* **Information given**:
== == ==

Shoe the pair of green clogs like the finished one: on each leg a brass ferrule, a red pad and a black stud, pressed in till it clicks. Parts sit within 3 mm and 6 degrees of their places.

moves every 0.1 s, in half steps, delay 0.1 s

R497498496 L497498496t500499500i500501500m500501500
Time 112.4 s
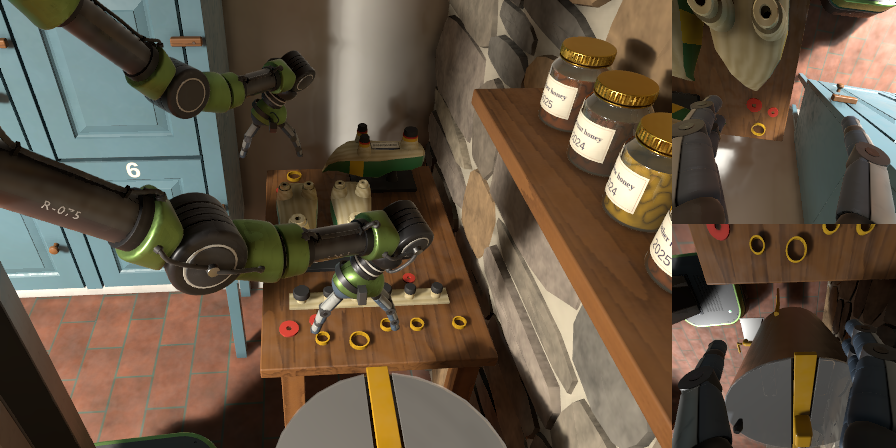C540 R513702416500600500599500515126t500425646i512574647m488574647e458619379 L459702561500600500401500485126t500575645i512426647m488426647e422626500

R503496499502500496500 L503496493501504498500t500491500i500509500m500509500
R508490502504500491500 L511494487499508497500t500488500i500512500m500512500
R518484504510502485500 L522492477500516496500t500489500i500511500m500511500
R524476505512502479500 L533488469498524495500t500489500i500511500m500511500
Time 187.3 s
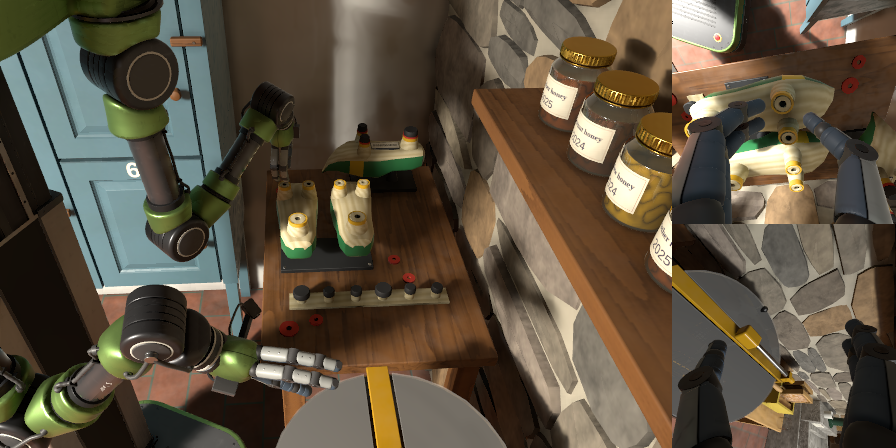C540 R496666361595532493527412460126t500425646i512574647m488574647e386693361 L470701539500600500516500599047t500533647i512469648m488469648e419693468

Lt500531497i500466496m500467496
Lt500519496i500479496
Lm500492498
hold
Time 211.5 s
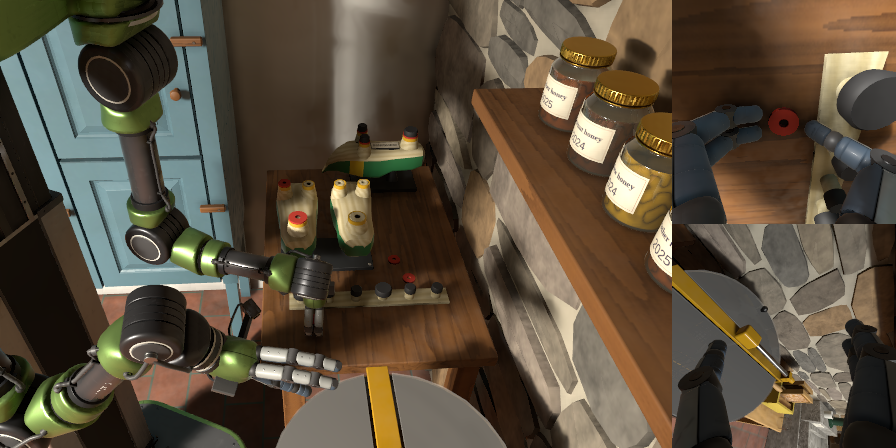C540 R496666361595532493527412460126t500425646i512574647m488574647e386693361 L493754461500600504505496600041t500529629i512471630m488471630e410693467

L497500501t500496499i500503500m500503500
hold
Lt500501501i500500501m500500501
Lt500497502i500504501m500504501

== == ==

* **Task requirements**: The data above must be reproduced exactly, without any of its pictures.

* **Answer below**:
Shoe the pair of green clogs like the finished one: on each leg a brass ferrule, a red pad and a black stud, pressed in till it clicks. Parts sit within 3 mm and 6 degrees of their places.

moves every 0.1 s, in half steps, delay 0.1 s

R497498496 L497498496t500499500i500501500m500501500
Time 112.4 s
C540 R513702416500600500599500515126t500425646i512574647m488574647e458619379 L459702561500600500401500485126t500575645i512426647m488426647e422626500

R503496499502500496500 L503496493501504498500t500491500i500509500m500509500
R508490502504500491500 L511494487499508497500t500488500i500512500m500512500
R518484504510502485500 L522492477500516496500t500489500i500511500m500511500
R524476505512502479500 L533488469498524495500t500489500i500511500m500511500
Time 187.3 s
C540 R496666361595532493527412460126t500425646i512574647m488574647e386693361 L470701539500600500516500599047t500533647i512469648m488469648e419693468

Lt500531497i500466496m500467496
Lt500519496i500479496
Lm500492498
hold
Time 211.5 s
C540 R496666361595532493527412460126t500425646i512574647m488574647e386693361 L493754461500600504505496600041t500529629i512471630m488471630e410693467

L497500501t500496499i500503500m500503500
hold
Lt500501501i500500501m500500501
Lt500497502i500504501m500504501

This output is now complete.